Meaning of Time Draft
Time Draft is a document acknowledging a promise to make a payment after a specific period. It is usually used in international trade and provides the buyer of goods some time to make the payment after making the purchase. Hence it is a short-term credit arrangement for the buyer of goods.
In international trade, an exporter of goods might not necessarily know the importer or the buyer of the goods adequately. It would like to involve a Bank for securing its payment. In other words, the bank will “Accept” the time draft on behalf of the buyer. This is called “Banker’s acceptance.” This is done in return for a fee or a charge. The exporter will send the goods on the goodwill and guarantee of the bank involved in between. It will receive the payment according to the time stated in the draft. It becomes the legal obligation of the bank to release the payment to the exporter on the due date.
If the bank has old terms with the importer and knows him well, it can wait and ask the importer to pay at the maturity date. This would facilitate the buyer to first check the goods and confirm if everything is in order and then make the payment. On the other hand, the bank may first take the entire amount from the importer before issuing the Banker’s acceptance to secure its position.
Process Used in Time Draft
After shipping the goods, the exporter sends the shipping documents along with the Time Draft or Acceptance Form to the bank of the importer. The bank gets it “Accepted” from the importer or “Accepts” it on behalf of the importer after either taking the payment or based on his reputation and goodwill. The bank then sends this acceptance to the exporter.

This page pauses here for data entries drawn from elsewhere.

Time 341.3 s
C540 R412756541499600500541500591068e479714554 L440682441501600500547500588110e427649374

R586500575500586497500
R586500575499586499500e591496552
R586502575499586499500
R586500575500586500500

The exporter can hold the document until maturity and realize his payment on the due date. It can also sell the document at a discount in the secondary markets or to a bank itself i.e.; it will accept a lesser payment than the face value to use the sale proceeds immediately. Such documents are traded in the market only if the issuer is credit-worthy and reliable. The discounted amount will be lower than the present value of the acceptance, in mathematical terms. The third-party buying the acceptance, or the bank will wait until maturity to realize the full value of the document. In this process, it will make a gain, which is the motive of the third parties to bear the default risk.
Meanwhile, the importer gets the documents from the bank and can take possession of the goods upon their arrival at the port.
ABC Ventures Pvt. Ltd. of the US wants to buy a consignment of mobile phones from a supplier in China. The importer is apprehensive of making the payment to the supplier. He12 intends to make the payment only after receiving the goods. The supplying company too is unwilling to take the risk and ship the products before payment.
The importer approaches his bank with which it has business terms for long and enjoys goodwill. On the involvement of the bank, the supplying company sends the consignment along with a Time Draft or Acceptance form and the shipping documents to the bank, stating clearly the maturity date.
The bank gets the acceptance of the document from the importer. The importer becomes legally bound to make the payment at the said date. The bank sends back the documents to the exporter, who, on the maturity date, can realize his payment. The exporter can wait for the realization of the draft until its maturity date. Or it can sell it in the secondary market at a discounted value.
ABC Ventures Pvt.Ltd. gets the shipping documents from the bank. It takes the delivery of the consignment upon arrival at the port. It gets a few days to check the goods. On satisfaction concerning the quality and quantity of the consignment, it makes the payment of the draft at the said date with its bank.
Time drafts enable unknown buyers and sellers to conduct trade across different countries. They provide a guarantee of payment to the exporter when a bank gets involved. Also, they provide short- term credit to the importer of the goods.